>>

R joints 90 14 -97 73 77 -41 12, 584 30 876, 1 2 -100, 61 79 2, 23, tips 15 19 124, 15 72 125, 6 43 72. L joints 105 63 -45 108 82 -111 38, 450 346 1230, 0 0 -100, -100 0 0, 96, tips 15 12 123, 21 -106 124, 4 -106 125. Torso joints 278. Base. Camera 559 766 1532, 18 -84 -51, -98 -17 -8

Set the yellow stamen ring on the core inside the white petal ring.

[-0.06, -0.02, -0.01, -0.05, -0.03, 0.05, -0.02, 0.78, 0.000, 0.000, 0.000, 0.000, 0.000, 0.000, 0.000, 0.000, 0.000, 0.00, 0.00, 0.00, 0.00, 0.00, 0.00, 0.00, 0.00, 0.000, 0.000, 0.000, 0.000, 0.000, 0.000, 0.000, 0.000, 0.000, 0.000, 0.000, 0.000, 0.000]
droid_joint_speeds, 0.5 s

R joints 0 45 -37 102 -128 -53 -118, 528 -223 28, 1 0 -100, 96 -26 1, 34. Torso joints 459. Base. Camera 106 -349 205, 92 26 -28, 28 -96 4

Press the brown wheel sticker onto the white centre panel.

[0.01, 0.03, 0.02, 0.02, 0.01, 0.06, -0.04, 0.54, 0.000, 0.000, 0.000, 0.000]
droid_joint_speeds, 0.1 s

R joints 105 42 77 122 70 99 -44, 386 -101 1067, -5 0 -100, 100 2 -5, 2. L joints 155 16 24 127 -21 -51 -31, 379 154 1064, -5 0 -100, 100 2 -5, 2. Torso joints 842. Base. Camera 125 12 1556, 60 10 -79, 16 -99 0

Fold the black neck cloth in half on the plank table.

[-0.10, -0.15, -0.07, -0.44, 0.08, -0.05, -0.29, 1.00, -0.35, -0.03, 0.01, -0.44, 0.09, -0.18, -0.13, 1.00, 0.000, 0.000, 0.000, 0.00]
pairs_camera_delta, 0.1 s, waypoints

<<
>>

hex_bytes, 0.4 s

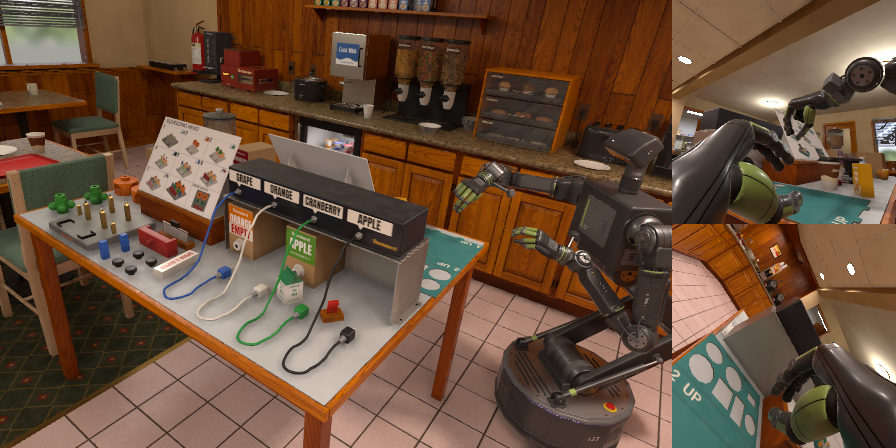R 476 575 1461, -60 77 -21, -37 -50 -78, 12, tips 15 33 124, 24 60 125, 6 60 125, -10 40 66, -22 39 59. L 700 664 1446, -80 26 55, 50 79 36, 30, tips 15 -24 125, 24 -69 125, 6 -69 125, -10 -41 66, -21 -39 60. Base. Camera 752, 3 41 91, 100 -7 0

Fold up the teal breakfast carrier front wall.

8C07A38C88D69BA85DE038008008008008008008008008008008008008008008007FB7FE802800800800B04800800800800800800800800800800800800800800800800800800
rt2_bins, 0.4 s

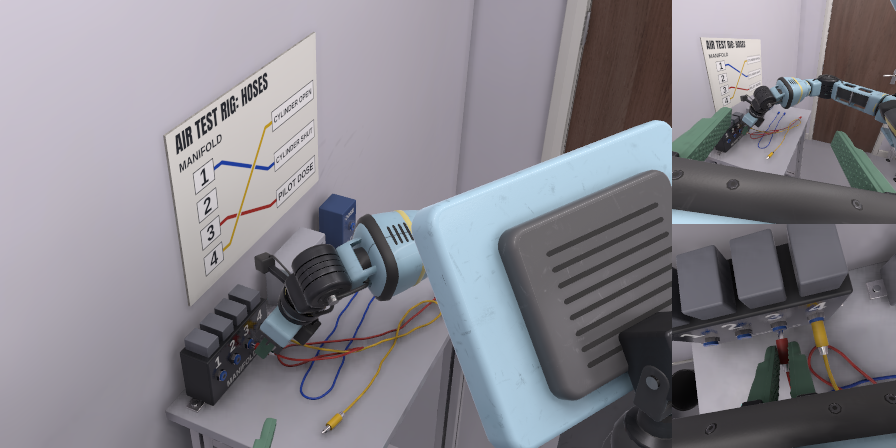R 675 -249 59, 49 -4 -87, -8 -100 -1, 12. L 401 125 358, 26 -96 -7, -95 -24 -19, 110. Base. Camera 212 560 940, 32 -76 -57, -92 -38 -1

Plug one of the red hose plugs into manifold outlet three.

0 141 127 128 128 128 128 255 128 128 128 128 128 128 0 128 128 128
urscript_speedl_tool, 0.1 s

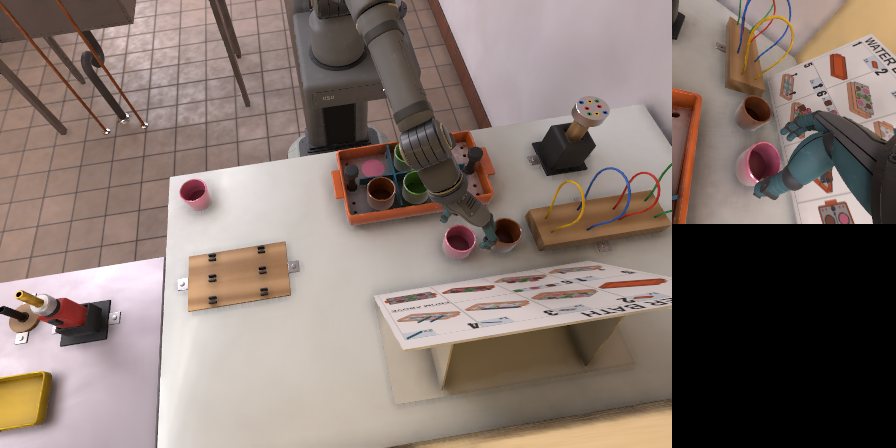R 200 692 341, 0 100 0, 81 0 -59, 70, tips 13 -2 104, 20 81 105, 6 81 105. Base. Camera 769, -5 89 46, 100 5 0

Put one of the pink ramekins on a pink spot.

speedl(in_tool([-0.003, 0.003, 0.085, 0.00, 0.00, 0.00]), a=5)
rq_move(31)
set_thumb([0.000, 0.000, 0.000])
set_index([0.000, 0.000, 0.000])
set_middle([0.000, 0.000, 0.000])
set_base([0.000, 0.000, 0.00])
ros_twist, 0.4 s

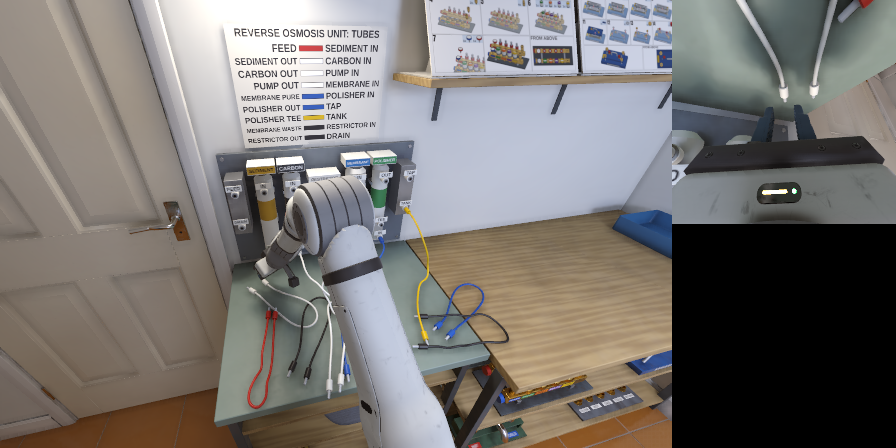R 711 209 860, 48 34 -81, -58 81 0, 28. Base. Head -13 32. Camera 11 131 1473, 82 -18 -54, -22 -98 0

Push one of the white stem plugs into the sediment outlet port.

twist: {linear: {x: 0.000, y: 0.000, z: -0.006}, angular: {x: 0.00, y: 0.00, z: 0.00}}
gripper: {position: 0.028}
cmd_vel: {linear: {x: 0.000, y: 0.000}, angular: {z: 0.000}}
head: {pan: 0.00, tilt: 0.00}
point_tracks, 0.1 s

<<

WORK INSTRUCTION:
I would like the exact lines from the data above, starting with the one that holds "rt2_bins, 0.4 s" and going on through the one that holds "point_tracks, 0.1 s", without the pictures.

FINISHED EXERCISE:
rt2_bins, 0.4 s

R 675 -249 59, 49 -4 -87, -8 -100 -1, 12. L 401 125 358, 26 -96 -7, -95 -24 -19, 110. Base. Camera 212 560 940, 32 -76 -57, -92 -38 -1

Plug one of the red hose plugs into manifold outlet three.

0 141 127 128 128 128 128 255 128 128 128 128 128 128 0 128 128 128
urscript_speedl_tool, 0.1 s

R 200 692 341, 0 100 0, 81 0 -59, 70, tips 13 -2 104, 20 81 105, 6 81 105. Base. Camera 769, -5 89 46, 100 5 0

Put one of the pink ramekins on a pink spot.

speedl(in_tool([-0.003, 0.003, 0.085, 0.00, 0.00, 0.00]), a=5)
rq_move(31)
set_thumb([0.000, 0.000, 0.000])
set_index([0.000, 0.000, 0.000])
set_middle([0.000, 0.000, 0.000])
set_base([0.000, 0.000, 0.00])
ros_twist, 0.4 s

R 711 209 860, 48 34 -81, -58 81 0, 28. Base. Head -13 32. Camera 11 131 1473, 82 -18 -54, -22 -98 0

Push one of the white stem plugs into the sediment outlet port.

twist: {linear: {x: 0.000, y: 0.000, z: -0.006}, angular: {x: 0.00, y: 0.00, z: 0.00}}
gripper: {position: 0.028}
cmd_vel: {linear: {x: 0.000, y: 0.000}, angular: {z: 0.000}}
head: {pan: 0.00, tilt: 0.00}
point_tracks, 0.1 s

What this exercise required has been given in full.